Just looking through my jewellery I found posy pins and earrings for Easter, butterfly brooches and pendants for summer and a couple of Christmas brooches and earrings. Pearls for my wedding anniversary and birthday. I also have diamante and rhinestones in all different colours which I wear all year round – I’m a magpie.
Halloween is difficult because I dont wear orange or black – could I wear purple? Perhaps a diamante spider or pumpkin brooch?
I will look out for seasonal scarves in the charity shops. I do like the idea of a bunny brooch.
Beth T says
I’m also put off if a garment or accessory has the name in a really prominent place or a pointless logo in a contrasting colour. Why?
Mitzi A. says
That first outfit in olive with the linen shirt, I’m in love. I would wear it in a heartbeat.
I’m still trying to come up with my color palette and personal style, and recently discovered olive looked good on me, but I’m scared to commit to buying more pieces in it.
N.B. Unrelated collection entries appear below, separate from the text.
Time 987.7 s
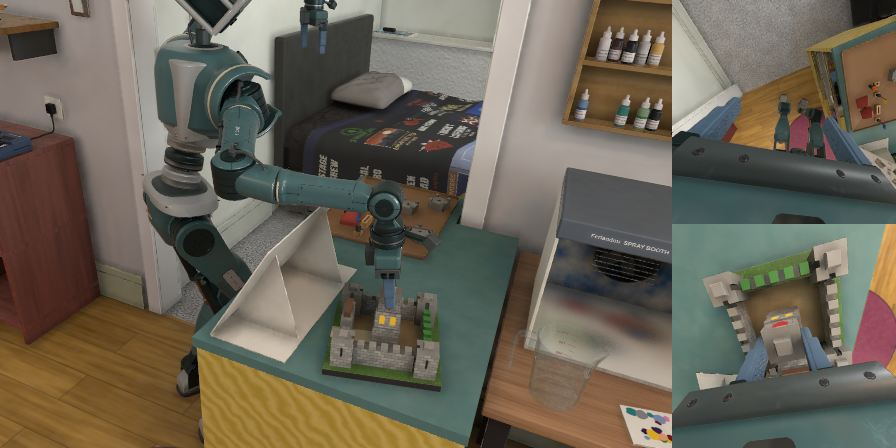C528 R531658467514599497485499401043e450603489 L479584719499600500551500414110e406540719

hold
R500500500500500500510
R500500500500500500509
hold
I struggle to choose a dark neutral accent. I tried black, because, I thought, everyone should own black, black is for everyone, right? Wrong, and now I know it because of your blog, Janice. I am so thankful to notice now that I actually don’t reach for any black garments I have. The problem is I don’t know what shade I could use now… I have one accent color very well defined, a “dusty” pink, but I have not decided yet what to make of all the other colors I gravitate towards. I love gray, and recently I tried brown, but the shades are varied and I like some more than others.
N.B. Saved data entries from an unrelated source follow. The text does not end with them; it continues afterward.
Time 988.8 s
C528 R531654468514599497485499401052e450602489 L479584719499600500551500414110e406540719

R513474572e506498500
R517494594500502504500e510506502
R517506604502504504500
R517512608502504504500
I read everyday and learn, perhaps I’ll find an article here that guides me in the right direction to choose how to use these colors. It’s scary to commit, having been one of those impulse buyers and then never having anything to wear. And I also feel so cautious to start buying when I’m job hunting, I’d love to just find a job already so I can choose pieces that go with my future workplace’s level of dressy-ness.
But one can dream.
Here is a link to a good article by Imogen Lamport on how to find your best neutrals, and why black doesn’t work for everyone.
Start with Your Hair:
Choosing neutrals that are contained in your hair colour is the easiest way to select flattering ones that will work well with you.
Work with Your Eyes:
You can do exactly the same thing for finding your best eye-enhancing neutrals.
Hope this helps
Beth T says
You could try the fun quizzes on the Kettlewell Colours website and look at their seasonal colour charts and the tonal directions.
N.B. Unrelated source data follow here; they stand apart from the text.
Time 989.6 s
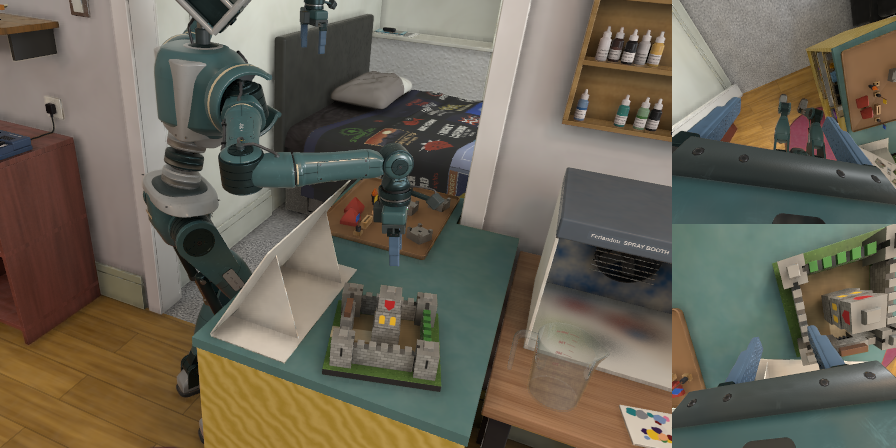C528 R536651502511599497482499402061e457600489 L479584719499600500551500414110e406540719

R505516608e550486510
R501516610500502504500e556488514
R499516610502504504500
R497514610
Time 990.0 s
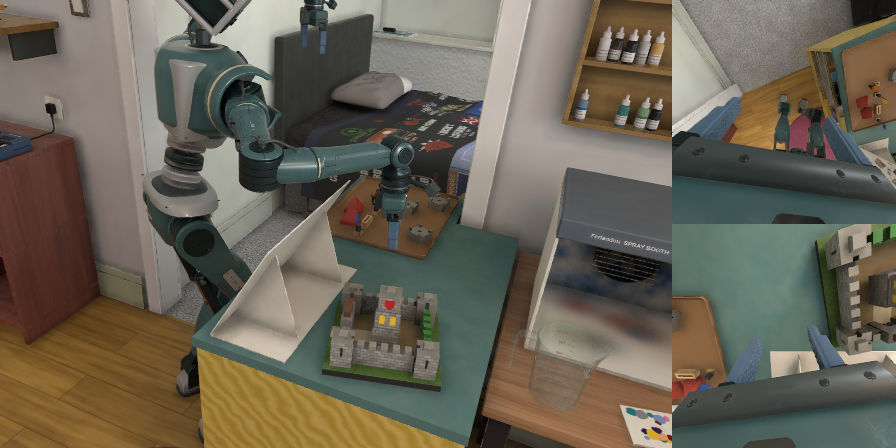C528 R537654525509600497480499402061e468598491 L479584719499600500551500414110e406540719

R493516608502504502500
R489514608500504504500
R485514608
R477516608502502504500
Over the years, I’ve bought all the books by the Colour Me Beautiful company. I eventually worked out that I was a Soft Summer. However, I would like that confirmed and it would be useful to have a book of colour swatches in my bag. I have found a local colour advisor who does an update session which isnt too pricey.
I don’t own graphic tees or clothing with specific themes. I have no ugly Christmas sweaters, nor do I wear red with green. I couldn’t put a Canada Day outfit together because red is not in my repertoire. I could wear green for St. Patrick’s Day, and I do. Green is my color.
I used to live in Ireland, and we’re going back for retirement if we can ever get out of here! They don’t much wear green in Ireland; I think they chafe at the stereotype. But the Irish rugby team almost always wear green jerseys and white shorts. The shorts match their legs!
Thanks for including bags in this post. This is so helpful!
A word in favor of graphic Ts: I’m not big on wearing slogans generally, but I have a navy retro T from J.Crew with “Greetings from Maine” on it that I got a few years ago and have been wearing with a jean skirt a lot this summer for grocery shopping and other errands. It’s comfortable, youthful and a conversation starter—a lot of people seem to like Maine!
Linda P says
Around these parts anything with snowflakes or snowmen or pine trees is pretty much in season from November until May. My socks are subject to seasonal whimsies, however.
Exactly! If I was going to wear snowflake-detailed garments when there’s snow, here in Chicago, it’s at least a 6-month garment…
I do have holiday shirts. Particularly for my favorite holiday, Halloween. I wear them ad nauseam 30 days before the actual day. I have a few Christmas ones that I wear starting Thanksgiving day. I really don’t have but a few and I don’t spend a lot of money on them either.